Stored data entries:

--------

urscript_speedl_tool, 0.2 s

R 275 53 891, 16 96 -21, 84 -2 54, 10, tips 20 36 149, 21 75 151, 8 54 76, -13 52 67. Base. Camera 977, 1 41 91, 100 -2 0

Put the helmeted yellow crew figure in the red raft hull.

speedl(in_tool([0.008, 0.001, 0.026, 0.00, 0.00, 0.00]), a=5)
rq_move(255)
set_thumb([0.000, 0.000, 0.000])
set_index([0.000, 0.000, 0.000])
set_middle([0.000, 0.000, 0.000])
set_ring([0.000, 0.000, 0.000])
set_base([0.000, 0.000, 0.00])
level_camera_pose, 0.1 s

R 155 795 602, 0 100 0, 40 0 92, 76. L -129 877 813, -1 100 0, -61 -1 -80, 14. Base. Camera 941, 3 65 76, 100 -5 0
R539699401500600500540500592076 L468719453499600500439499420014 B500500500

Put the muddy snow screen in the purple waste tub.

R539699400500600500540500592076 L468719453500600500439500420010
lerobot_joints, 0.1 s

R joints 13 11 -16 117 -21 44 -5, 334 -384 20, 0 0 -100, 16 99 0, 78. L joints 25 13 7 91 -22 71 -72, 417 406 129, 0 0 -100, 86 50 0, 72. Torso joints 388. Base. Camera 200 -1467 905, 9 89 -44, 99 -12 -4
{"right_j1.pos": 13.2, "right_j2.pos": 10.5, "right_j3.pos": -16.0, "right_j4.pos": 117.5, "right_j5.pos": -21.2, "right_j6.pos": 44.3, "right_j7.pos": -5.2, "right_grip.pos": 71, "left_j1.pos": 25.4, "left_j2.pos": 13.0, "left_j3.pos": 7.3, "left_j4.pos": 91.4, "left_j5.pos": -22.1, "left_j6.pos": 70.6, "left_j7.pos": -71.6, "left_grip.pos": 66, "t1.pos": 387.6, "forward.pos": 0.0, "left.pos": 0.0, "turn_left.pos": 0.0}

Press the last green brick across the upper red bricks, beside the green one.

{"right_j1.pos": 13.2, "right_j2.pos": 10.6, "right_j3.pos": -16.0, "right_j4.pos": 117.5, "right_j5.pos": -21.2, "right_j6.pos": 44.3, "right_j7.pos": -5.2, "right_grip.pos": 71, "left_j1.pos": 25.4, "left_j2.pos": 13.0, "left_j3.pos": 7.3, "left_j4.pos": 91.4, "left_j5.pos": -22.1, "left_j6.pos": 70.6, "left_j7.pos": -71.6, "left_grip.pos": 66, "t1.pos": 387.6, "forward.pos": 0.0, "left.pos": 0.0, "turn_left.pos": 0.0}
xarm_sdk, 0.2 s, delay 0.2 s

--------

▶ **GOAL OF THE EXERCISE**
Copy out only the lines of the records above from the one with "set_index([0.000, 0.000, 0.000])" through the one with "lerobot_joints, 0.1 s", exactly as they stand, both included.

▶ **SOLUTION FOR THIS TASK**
set_index([0.000, 0.000, 0.000])
set_middle([0.000, 0.000, 0.000])
set_ring([0.000, 0.000, 0.000])
set_base([0.000, 0.000, 0.00])
level_camera_pose, 0.1 s

R 155 795 602, 0 100 0, 40 0 92, 76. L -129 877 813, -1 100 0, -61 -1 -80, 14. Base. Camera 941, 3 65 76, 100 -5 0
R539699401500600500540500592076 L468719453499600500439499420014 B500500500

Put the muddy snow screen in the purple waste tub.

R539699400500600500540500592076 L468719453500600500439500420010
lerobot_joints, 0.1 s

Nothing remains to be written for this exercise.